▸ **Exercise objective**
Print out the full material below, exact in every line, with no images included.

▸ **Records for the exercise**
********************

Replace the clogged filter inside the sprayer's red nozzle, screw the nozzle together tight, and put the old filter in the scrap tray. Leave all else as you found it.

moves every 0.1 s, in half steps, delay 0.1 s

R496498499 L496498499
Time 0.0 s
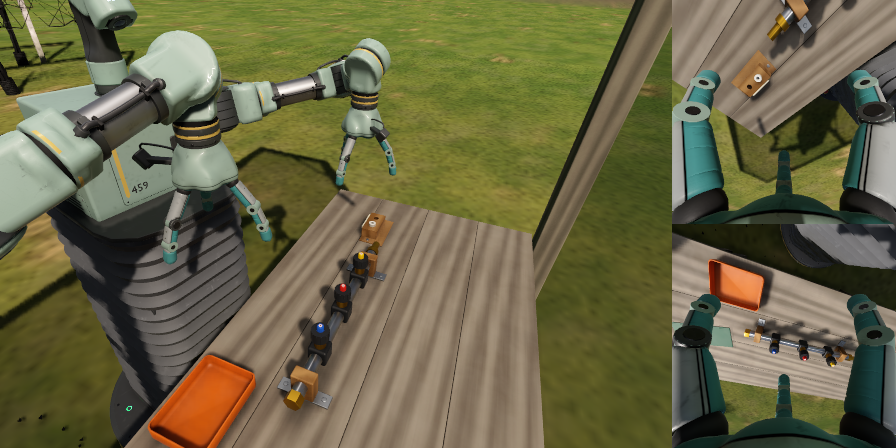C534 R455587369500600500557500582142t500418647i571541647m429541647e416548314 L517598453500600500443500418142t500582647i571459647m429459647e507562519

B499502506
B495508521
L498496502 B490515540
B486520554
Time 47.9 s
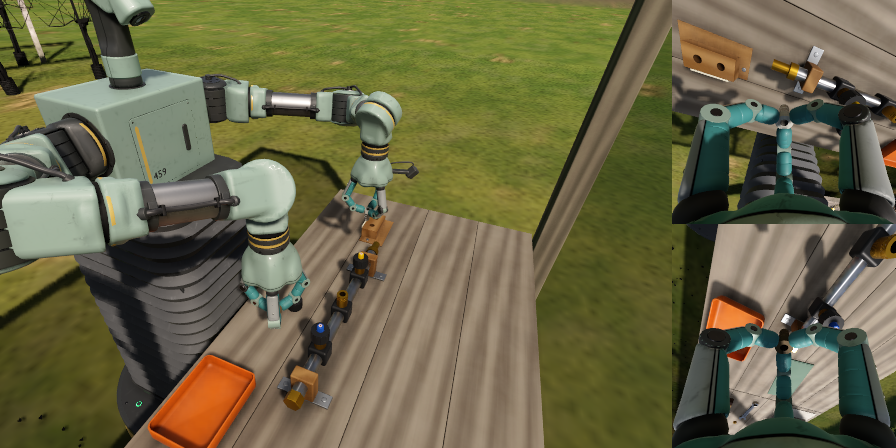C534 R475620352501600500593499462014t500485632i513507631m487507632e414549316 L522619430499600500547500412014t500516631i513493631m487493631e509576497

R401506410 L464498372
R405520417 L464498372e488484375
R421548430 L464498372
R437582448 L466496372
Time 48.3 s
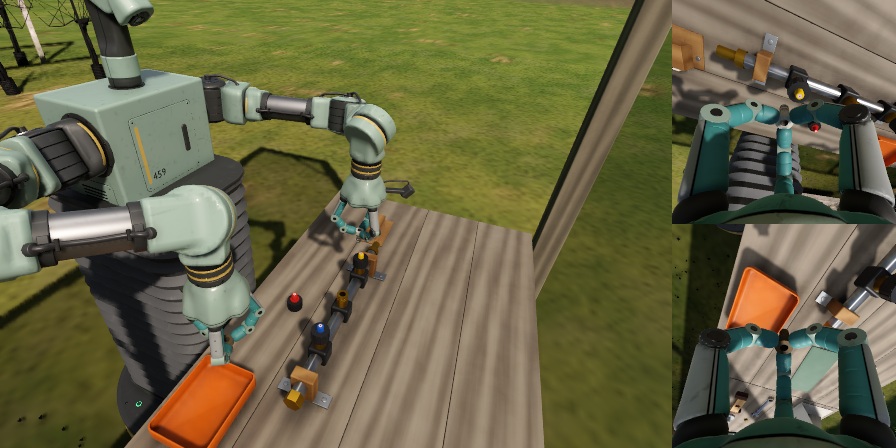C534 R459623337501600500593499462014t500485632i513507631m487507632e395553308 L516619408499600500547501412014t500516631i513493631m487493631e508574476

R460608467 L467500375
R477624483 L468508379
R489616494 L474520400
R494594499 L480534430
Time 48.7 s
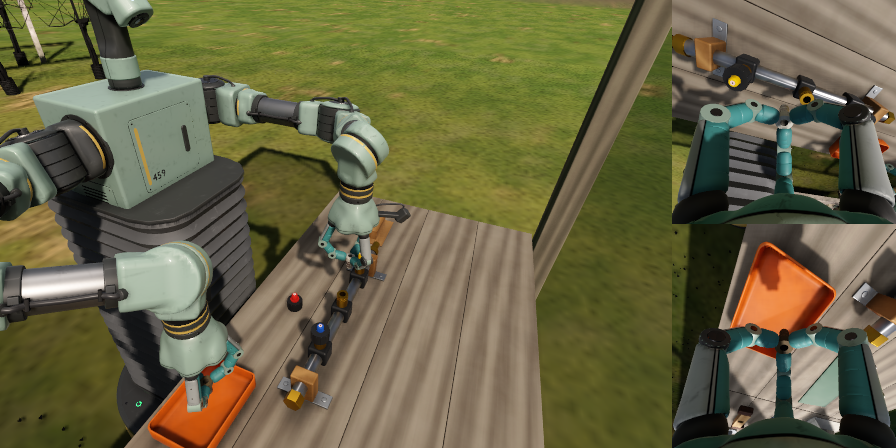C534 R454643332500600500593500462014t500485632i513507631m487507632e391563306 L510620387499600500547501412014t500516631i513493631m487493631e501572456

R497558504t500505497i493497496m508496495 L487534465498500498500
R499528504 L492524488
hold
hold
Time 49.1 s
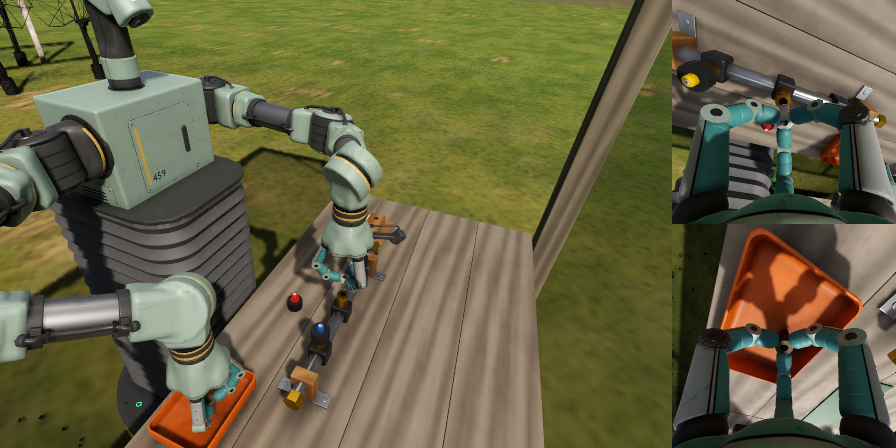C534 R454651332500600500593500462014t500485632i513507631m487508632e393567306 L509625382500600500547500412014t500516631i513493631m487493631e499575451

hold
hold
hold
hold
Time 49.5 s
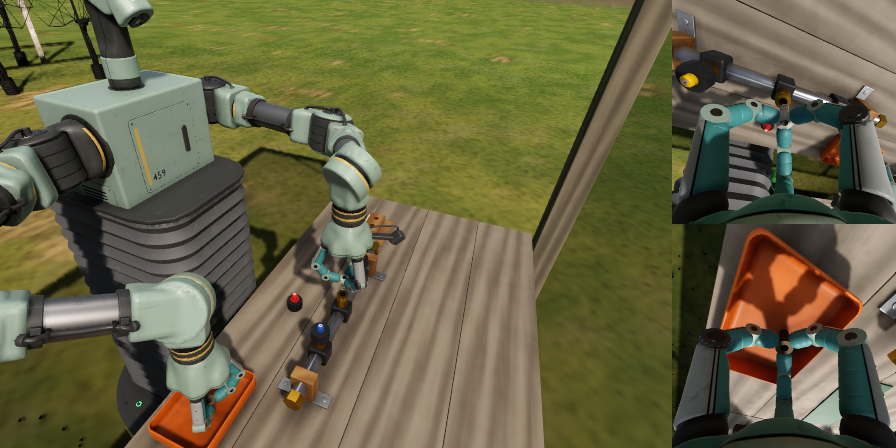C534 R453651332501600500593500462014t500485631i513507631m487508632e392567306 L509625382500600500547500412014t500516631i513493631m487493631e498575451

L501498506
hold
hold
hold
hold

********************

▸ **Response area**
Replace the clogged filter inside the sprayer's red nozzle, screw the nozzle together tight, and put the old filter in the scrap tray. Leave all else as you found it.

moves every 0.1 s, in half steps, delay 0.1 s

R496498499 L496498499
Time 0.0 s
C534 R455587369500600500557500582142t500418647i571541647m429541647e416548314 L517598453500600500443500418142t500582647i571459647m429459647e507562519

B499502506
B495508521
L498496502 B490515540
B486520554
Time 47.9 s
C534 R475620352501600500593499462014t500485632i513507631m487507632e414549316 L522619430499600500547500412014t500516631i513493631m487493631e509576497

R401506410 L464498372
R405520417 L464498372e488484375
R421548430 L464498372
R437582448 L466496372
Time 48.3 s
C534 R459623337501600500593499462014t500485632i513507631m487507632e395553308 L516619408499600500547501412014t500516631i513493631m487493631e508574476

R460608467 L467500375
R477624483 L468508379
R489616494 L474520400
R494594499 L480534430
Time 48.7 s
C534 R454643332500600500593500462014t500485632i513507631m487507632e391563306 L510620387499600500547501412014t500516631i513493631m487493631e501572456

R497558504t500505497i493497496m508496495 L487534465498500498500
R499528504 L492524488
hold
hold
Time 49.1 s
C534 R454651332500600500593500462014t500485632i513507631m487508632e393567306 L509625382500600500547500412014t500516631i513493631m487493631e499575451

hold
hold
hold
hold
Time 49.5 s
C534 R453651332501600500593500462014t500485631i513507631m487508632e392567306 L509625382500600500547500412014t500516631i513493631m487493631e498575451

L501498506
hold
hold
hold
hold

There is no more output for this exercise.